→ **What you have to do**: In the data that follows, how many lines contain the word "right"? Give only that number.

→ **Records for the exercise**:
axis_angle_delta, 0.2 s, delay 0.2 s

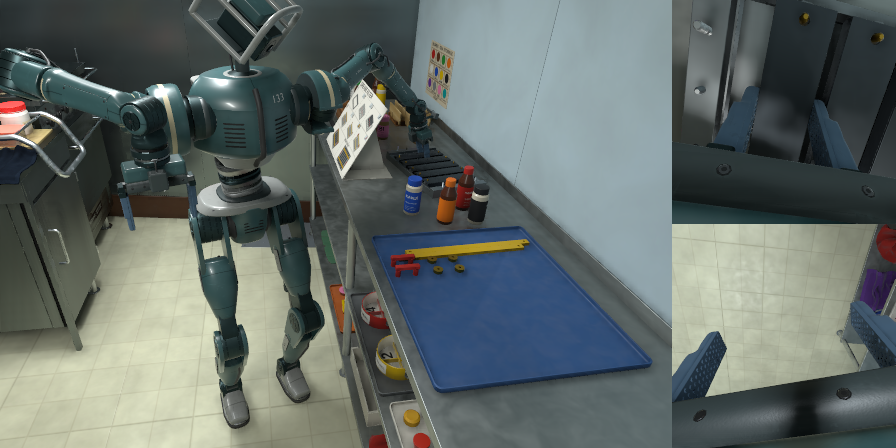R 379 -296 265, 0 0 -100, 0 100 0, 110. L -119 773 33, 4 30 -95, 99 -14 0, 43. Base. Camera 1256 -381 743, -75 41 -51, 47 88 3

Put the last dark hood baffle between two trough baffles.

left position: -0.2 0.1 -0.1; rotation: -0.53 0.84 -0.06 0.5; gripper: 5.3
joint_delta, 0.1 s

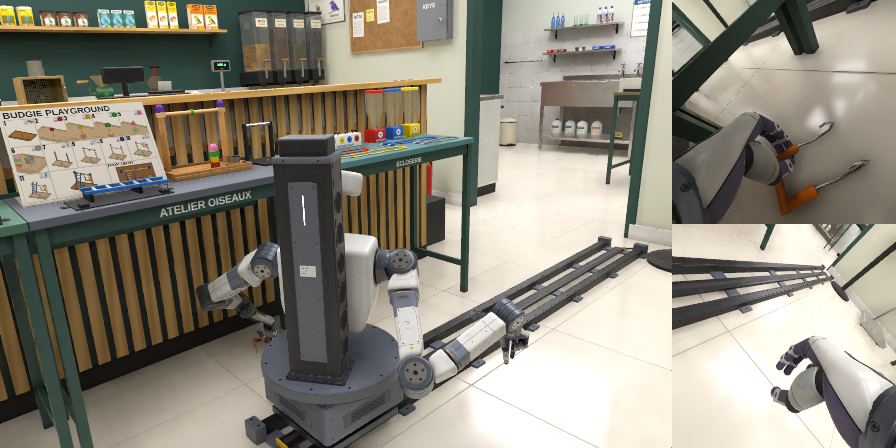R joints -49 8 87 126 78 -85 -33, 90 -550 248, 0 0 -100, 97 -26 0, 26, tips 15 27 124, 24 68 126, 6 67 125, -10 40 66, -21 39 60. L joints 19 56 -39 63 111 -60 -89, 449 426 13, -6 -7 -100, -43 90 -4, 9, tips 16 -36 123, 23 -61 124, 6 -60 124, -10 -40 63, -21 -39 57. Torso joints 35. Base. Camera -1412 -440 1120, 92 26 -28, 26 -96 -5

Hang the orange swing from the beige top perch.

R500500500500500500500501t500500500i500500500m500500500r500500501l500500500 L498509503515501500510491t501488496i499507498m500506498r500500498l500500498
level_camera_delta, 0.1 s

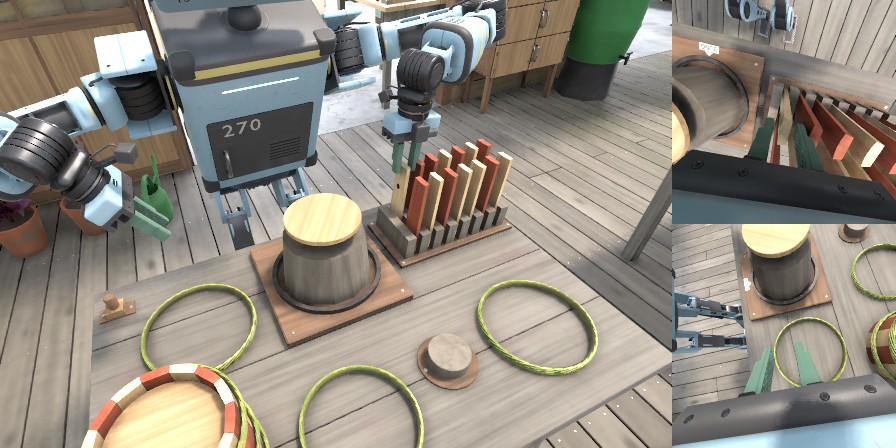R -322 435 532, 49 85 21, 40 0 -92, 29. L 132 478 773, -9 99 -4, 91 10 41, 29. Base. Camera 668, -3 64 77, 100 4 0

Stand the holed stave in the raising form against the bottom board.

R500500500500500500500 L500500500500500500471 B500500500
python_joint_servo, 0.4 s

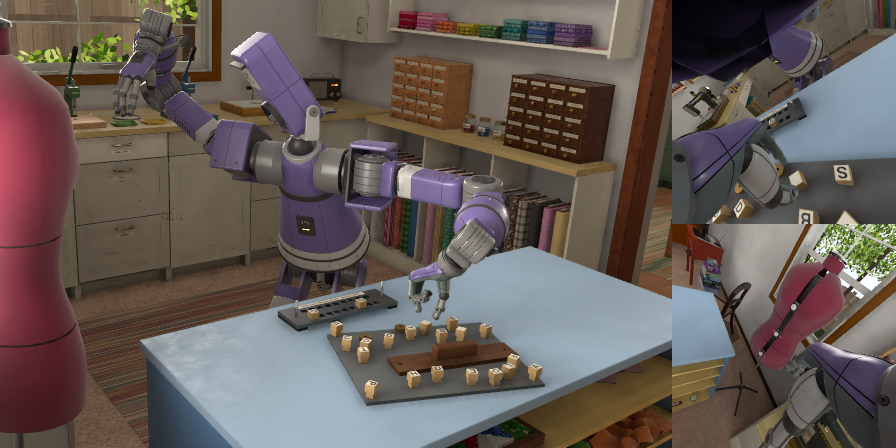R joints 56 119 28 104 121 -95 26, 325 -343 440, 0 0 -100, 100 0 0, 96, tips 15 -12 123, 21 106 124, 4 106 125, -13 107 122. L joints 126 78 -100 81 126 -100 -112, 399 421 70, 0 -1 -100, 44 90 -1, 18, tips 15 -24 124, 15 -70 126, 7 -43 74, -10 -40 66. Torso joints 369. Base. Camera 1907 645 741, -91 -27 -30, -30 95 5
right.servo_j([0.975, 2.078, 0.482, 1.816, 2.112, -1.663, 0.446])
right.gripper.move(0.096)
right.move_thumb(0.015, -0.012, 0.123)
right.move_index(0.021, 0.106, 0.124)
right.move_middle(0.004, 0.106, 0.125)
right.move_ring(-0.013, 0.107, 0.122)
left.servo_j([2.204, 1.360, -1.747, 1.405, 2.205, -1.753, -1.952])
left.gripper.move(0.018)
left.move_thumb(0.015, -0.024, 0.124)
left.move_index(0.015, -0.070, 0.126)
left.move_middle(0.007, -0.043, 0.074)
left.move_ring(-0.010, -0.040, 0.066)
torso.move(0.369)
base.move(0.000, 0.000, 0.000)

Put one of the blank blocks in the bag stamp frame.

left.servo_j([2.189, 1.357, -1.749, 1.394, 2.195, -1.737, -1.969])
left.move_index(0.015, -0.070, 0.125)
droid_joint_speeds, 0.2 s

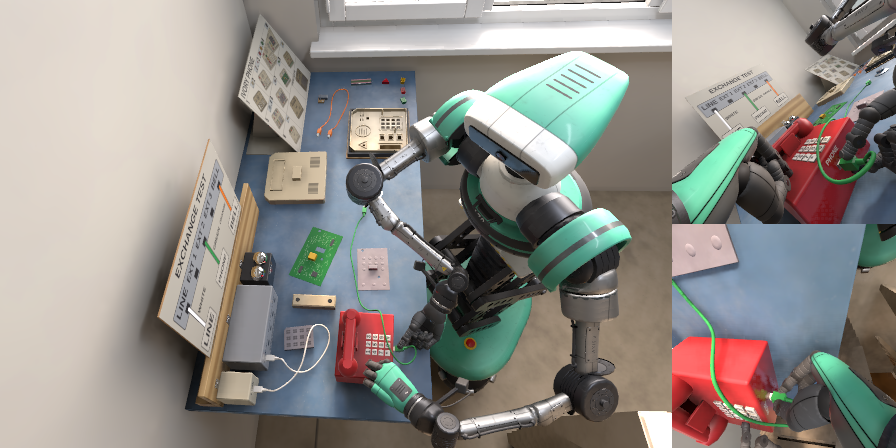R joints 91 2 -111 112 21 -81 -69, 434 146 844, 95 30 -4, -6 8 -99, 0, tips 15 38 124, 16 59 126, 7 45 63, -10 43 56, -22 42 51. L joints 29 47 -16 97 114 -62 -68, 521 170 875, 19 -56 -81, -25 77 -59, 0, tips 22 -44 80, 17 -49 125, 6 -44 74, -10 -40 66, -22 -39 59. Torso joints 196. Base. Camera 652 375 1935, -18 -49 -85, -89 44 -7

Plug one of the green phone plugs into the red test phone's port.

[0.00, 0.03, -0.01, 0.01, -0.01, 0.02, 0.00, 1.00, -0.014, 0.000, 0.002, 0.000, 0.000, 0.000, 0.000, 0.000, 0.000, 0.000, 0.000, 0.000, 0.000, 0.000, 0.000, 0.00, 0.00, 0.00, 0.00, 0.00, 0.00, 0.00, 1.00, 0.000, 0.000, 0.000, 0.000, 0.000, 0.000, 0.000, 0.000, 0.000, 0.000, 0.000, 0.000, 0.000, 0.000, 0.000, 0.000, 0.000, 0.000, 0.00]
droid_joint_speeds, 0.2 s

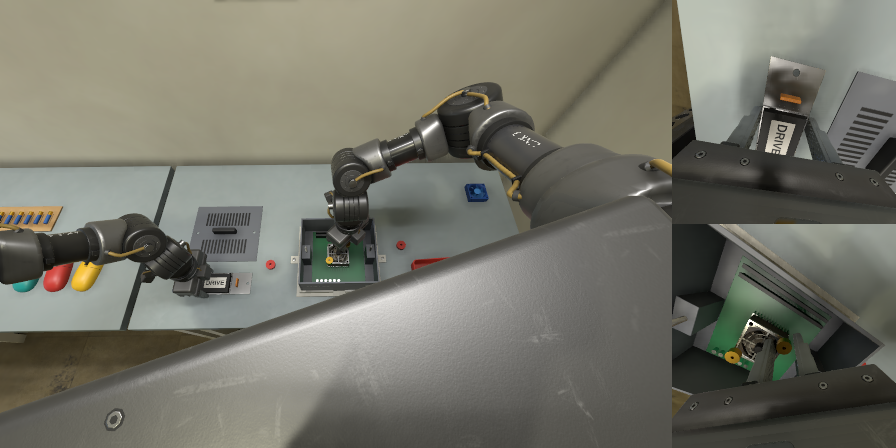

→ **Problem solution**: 6